I got this three questions and think I should answer those here because the topic might be interesting to other people as well...
1.- Could I
consider the following examples (VAR5-Alk-NA 170001 (Classified unknown); VAR5-Alk-NA and VAR5-Alk-unknown) as unknown or do they mean something different?
[JH]
These terms do all refer to a unknown compound. This just
points to a lack in annotation. As we also ask other laboratories for their spectral
libraries it may happen that users use different terms. However, in your
example with
NA170001 (classified unknown) Joachim Kopka tried to
highlight, that there is a chance of identification either as "[C5H12O5
(5TMS)|C20H52O5Si5]" or "[Pentitol (5TMS)|C20H52O5Si5]".
2.- Sometimes
the compounds are label as True-VAR5-Alk, False-VAR5-Alk and Pred-VAR5-Alk. can I understand that the
database was not curate? therefore
there are some False. However the ones that are PRED (=predicted?)
Can i trust in this prediction? or do i need only to pay attention to the compounds that says true?
[JH]
This "True",
"False" and "pred" just refers to the Retention index. The
retention index is specific to the chromatographic setup. As the GMD is a
collection of reference spectra from different labs utilising different chromatographic
setups we differentiate the quality of the retention index values.
- "true" is the best
and refers to the fact, that this RI was actually experimentally observed on
this chromatographic setup.
- "pred" means
predicted and is the next lower quality level. Importing a library from a other
laboratory we can correlate the retention indexes values for all compounds
which were measured in both labs. Next we use this correlation (a polynomial
fitting or whatever) for a regression of the RIs from new Compounds in the
other laboratory's library into our own chromatographic system.
The quality of the retention
index values from such regression depends on the similarity of the chromatographic
variant in terms of column polarity, temperature programming and so on. This retention index prediction looks perfect,
however as can be seen from the plot, the estimated error in such an predicted
retention index is already too large for an automated spectral identification processing.
Nevertheless, it is a valuable information in the identification process of unknown
spectra.
A retention index prediction with a quality near to experimental observed retention indexes is shown in plot below.

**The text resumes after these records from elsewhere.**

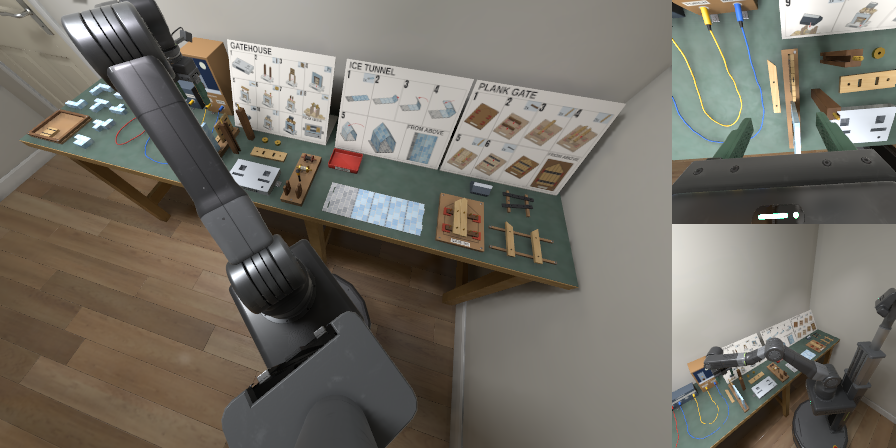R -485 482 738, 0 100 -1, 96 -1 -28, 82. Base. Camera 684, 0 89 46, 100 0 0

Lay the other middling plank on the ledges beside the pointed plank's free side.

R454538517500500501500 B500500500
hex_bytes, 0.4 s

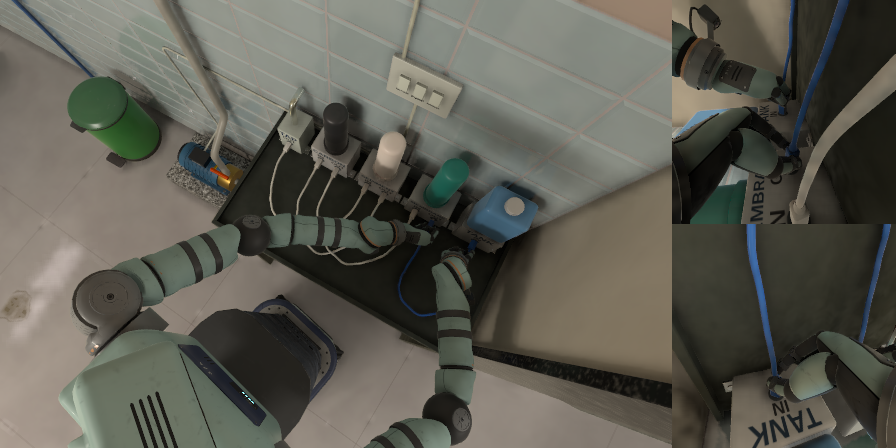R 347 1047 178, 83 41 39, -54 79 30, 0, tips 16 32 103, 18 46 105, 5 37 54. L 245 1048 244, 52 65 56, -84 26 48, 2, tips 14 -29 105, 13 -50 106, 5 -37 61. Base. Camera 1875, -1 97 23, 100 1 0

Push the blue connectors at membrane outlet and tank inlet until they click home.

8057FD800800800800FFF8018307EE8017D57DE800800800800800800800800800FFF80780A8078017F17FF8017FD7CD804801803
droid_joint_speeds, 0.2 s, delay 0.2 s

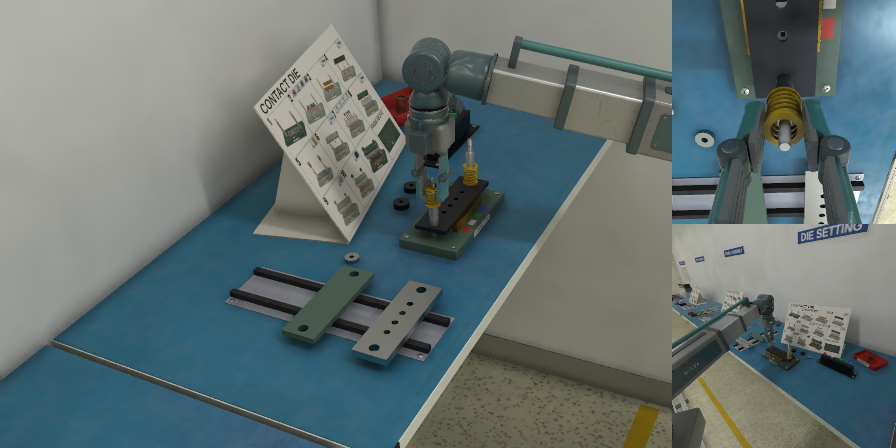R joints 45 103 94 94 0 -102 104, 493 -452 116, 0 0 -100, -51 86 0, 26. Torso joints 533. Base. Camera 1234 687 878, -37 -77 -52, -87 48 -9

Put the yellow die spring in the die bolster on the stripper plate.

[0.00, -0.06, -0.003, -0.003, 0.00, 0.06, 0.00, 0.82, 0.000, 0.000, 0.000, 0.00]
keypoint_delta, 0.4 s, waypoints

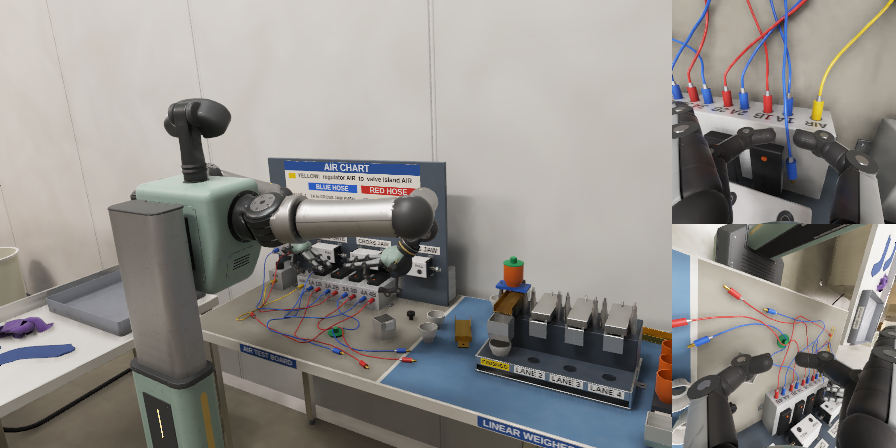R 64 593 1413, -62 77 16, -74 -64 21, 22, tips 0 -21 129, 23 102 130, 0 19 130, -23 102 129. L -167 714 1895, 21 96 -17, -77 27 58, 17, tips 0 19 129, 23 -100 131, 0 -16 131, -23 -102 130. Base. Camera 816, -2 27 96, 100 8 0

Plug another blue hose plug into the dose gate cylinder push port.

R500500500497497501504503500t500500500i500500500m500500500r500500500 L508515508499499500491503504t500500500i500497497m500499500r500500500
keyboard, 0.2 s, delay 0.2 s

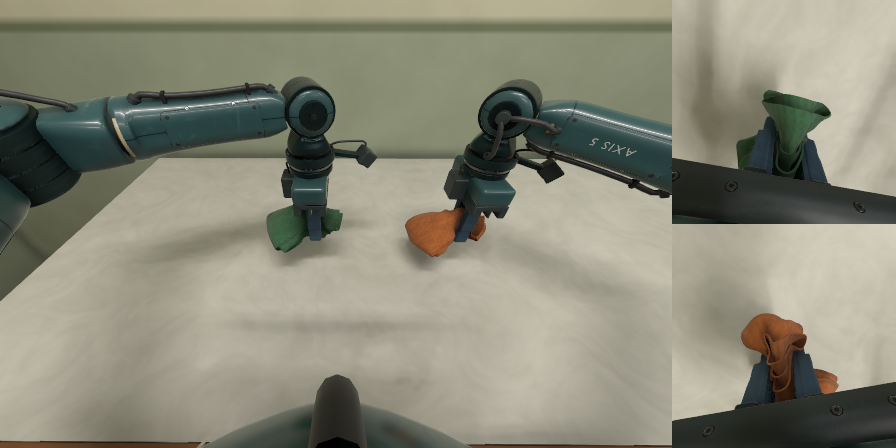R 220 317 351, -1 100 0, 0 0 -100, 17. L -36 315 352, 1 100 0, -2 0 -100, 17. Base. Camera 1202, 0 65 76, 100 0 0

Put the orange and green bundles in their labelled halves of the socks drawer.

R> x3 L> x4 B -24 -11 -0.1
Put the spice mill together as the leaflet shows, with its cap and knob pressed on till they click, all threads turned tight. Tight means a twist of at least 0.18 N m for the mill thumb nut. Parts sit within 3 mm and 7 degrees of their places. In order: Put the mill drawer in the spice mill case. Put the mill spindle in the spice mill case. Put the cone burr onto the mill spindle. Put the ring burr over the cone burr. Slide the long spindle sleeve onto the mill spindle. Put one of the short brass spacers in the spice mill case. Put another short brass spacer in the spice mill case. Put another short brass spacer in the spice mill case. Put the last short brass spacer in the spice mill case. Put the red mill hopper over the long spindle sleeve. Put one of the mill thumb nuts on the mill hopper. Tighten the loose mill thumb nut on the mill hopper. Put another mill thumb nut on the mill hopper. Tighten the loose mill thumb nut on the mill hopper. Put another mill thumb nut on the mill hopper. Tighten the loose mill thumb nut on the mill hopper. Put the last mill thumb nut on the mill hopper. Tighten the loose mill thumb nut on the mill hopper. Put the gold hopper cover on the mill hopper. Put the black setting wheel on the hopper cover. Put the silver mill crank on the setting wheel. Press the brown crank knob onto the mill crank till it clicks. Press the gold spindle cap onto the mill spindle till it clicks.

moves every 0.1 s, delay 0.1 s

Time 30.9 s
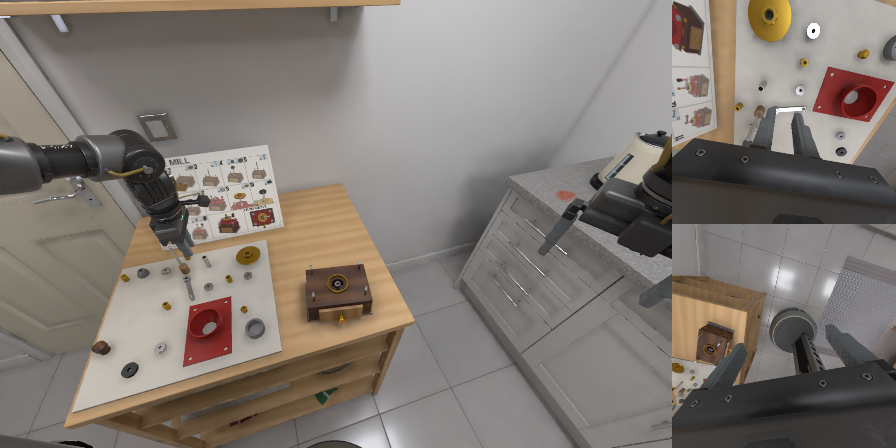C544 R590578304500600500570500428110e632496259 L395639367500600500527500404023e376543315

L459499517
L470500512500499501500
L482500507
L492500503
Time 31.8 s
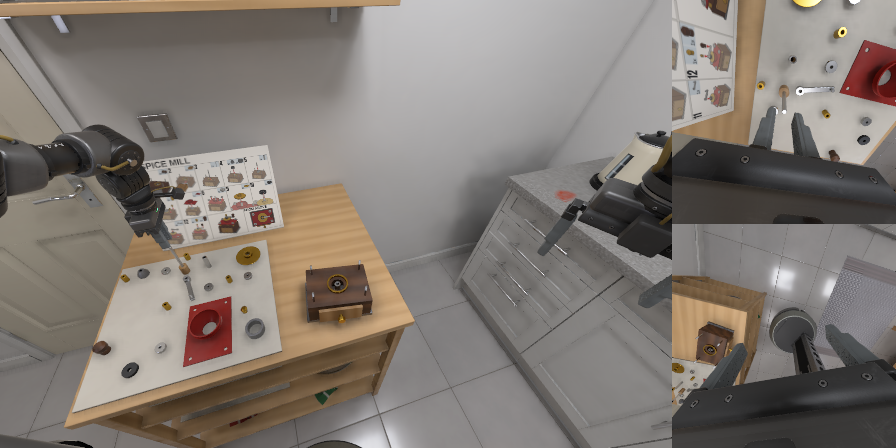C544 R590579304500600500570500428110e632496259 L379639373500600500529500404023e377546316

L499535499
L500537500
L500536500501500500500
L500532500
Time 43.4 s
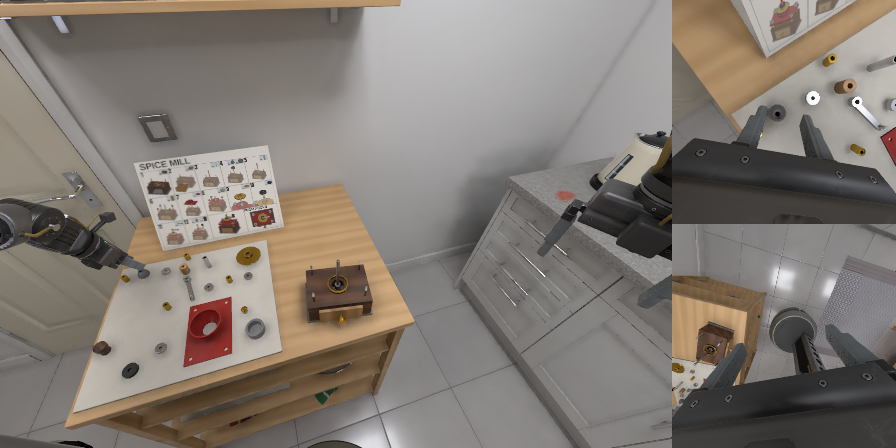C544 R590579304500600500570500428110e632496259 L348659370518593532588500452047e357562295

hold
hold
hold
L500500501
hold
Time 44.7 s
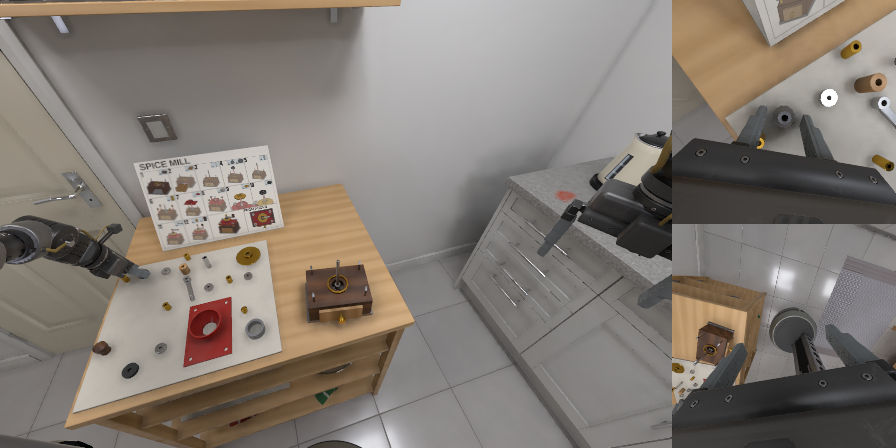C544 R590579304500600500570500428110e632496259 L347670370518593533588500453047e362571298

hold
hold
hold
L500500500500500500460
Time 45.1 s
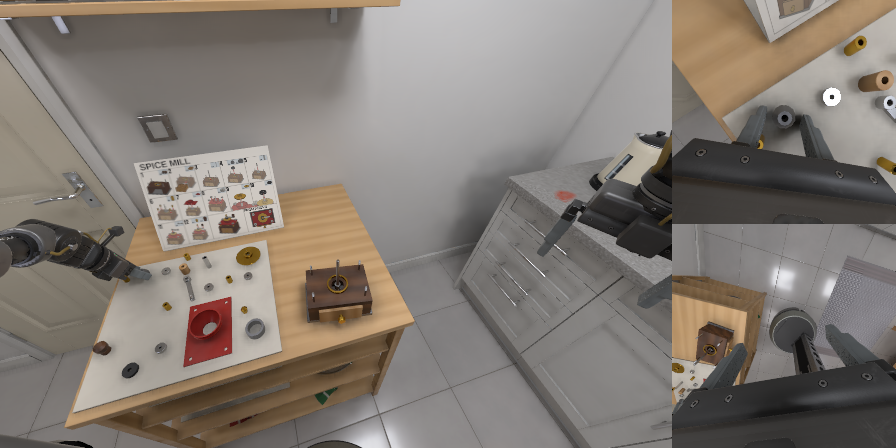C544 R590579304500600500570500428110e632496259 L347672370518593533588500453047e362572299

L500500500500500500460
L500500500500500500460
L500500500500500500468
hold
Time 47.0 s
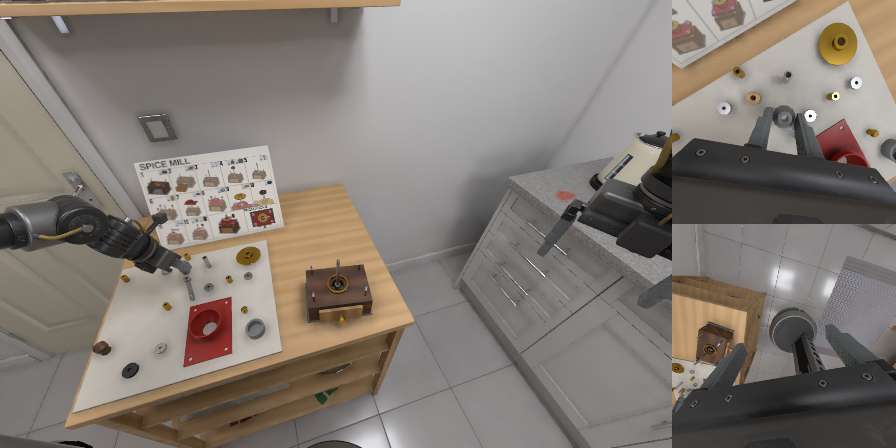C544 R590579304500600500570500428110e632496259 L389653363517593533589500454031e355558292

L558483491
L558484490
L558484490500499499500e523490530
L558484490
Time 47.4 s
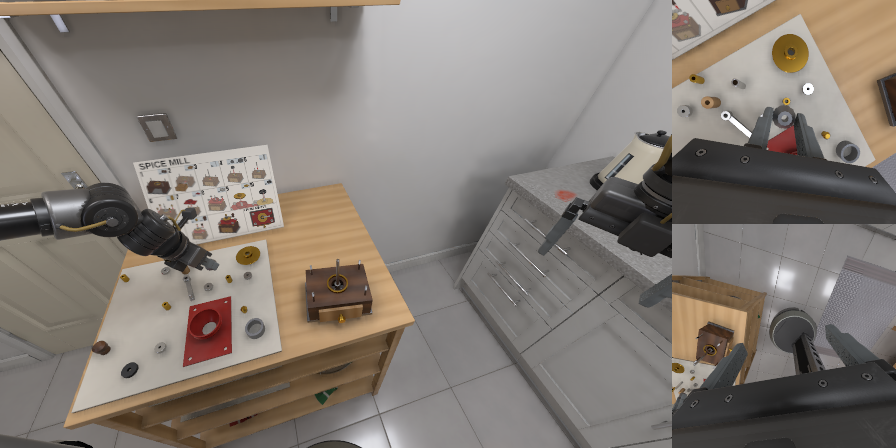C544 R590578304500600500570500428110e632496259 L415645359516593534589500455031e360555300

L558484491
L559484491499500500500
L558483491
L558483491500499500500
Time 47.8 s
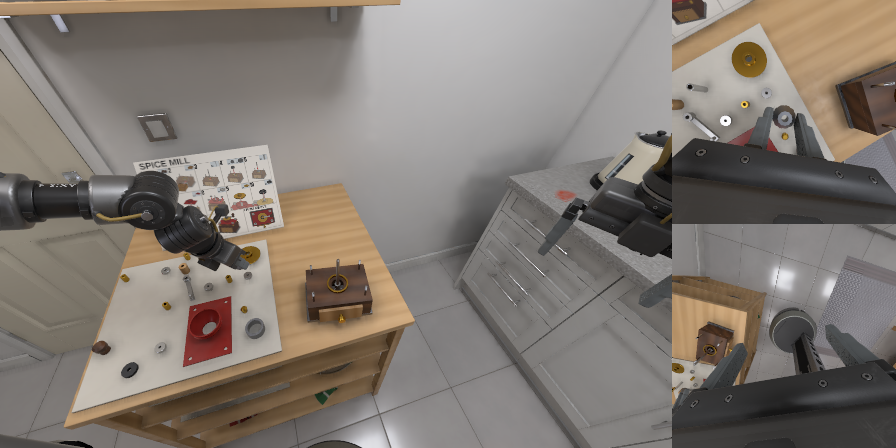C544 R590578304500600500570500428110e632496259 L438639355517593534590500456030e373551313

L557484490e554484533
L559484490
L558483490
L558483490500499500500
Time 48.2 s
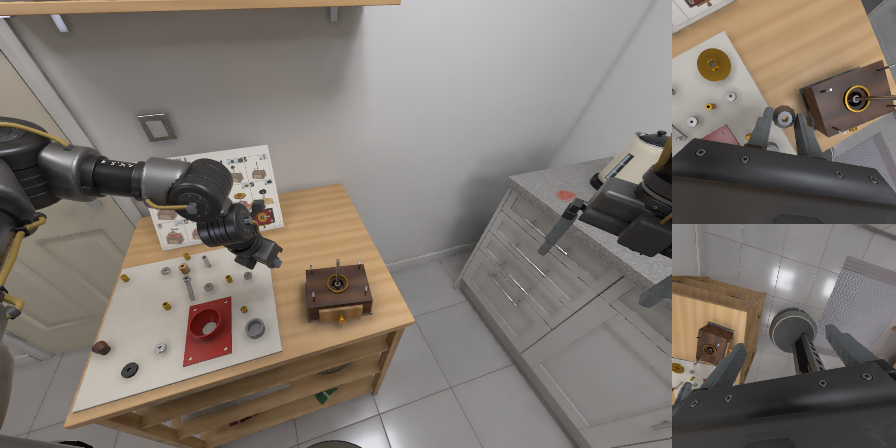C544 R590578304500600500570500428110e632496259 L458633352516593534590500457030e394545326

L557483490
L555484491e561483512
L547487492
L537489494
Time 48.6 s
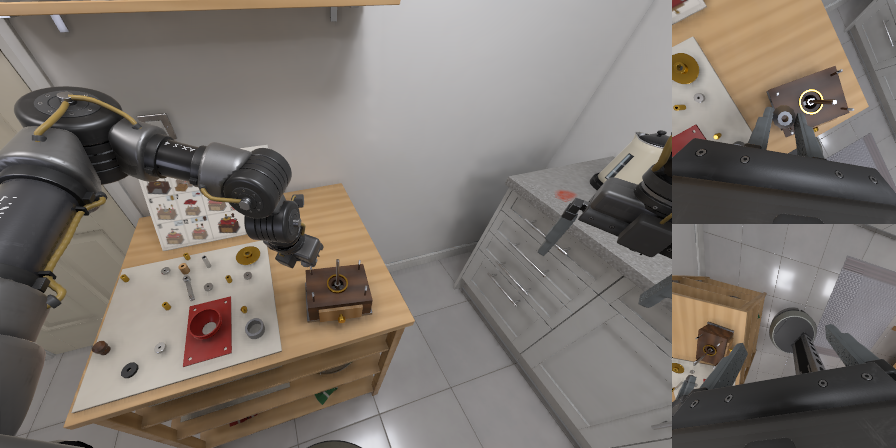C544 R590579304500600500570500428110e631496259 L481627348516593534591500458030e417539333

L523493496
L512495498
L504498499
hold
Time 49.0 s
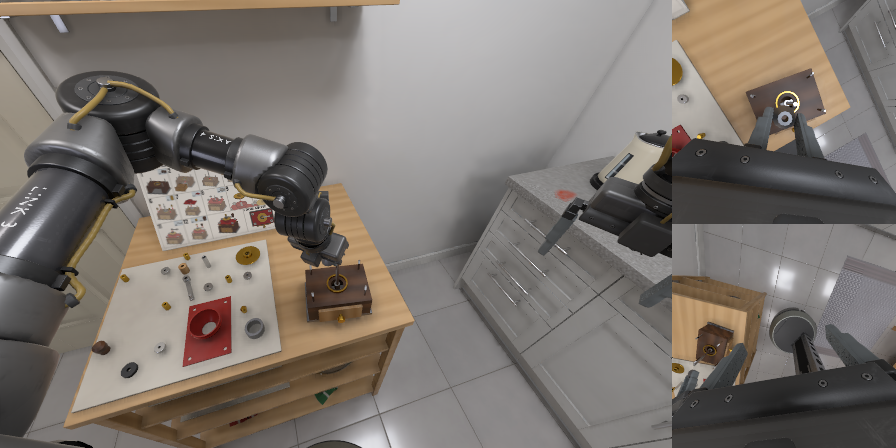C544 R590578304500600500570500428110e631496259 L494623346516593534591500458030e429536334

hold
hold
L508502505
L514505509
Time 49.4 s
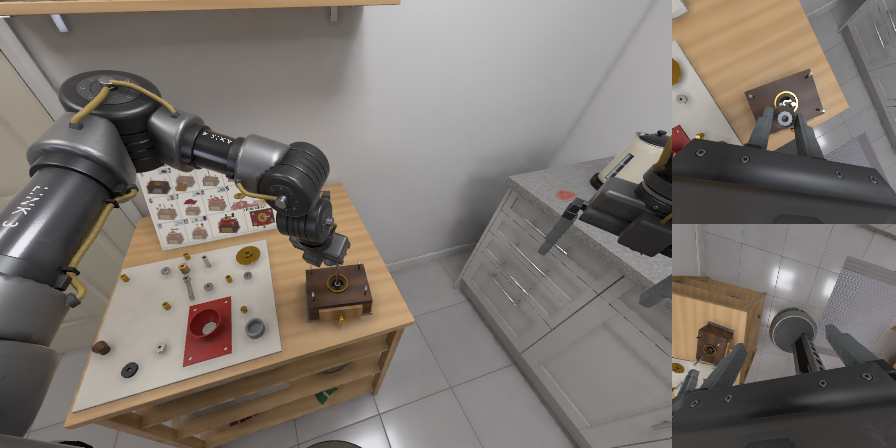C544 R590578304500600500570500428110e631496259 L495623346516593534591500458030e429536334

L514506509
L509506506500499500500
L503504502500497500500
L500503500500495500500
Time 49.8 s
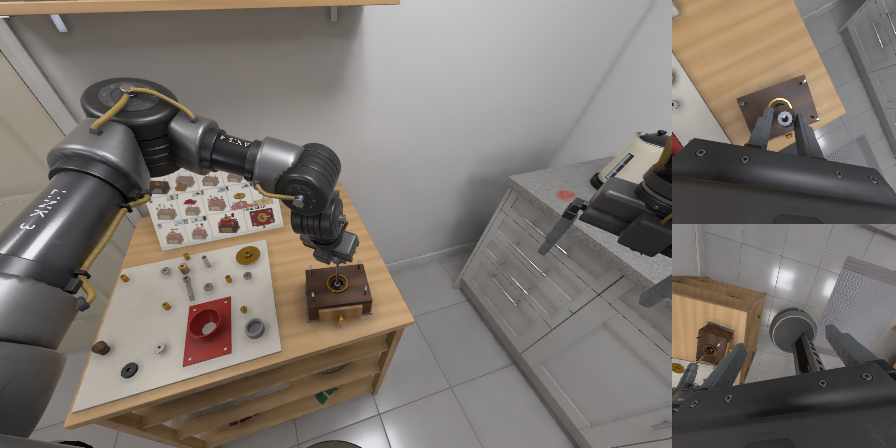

If we don't have any experimentally measured retention index available, but can predict one from different chromatographic setups, we chose the one which makes the best sense from a chromatographic similarity point of view.As far as I understand this field, a final identification can only be
proofed by using authentic reference substances.
- "False" refers to the
fact, that we don't have a retention index available for the selected chromatographic
setup.
|
retention index regression between very similar chromatographic variants but different retention index markers. |
3.-PRED-Var5-Alk-Similar Does mean there is a
high probability that this compound will
be true?
[JH]
Again, predicted refers only to the retention index. And
"similar" comes from a user input. In this case it is a unknown
compound measured in a other lab with different chromatographic setup. That’s why
we just have a predicted RI available.
cheers,
Jan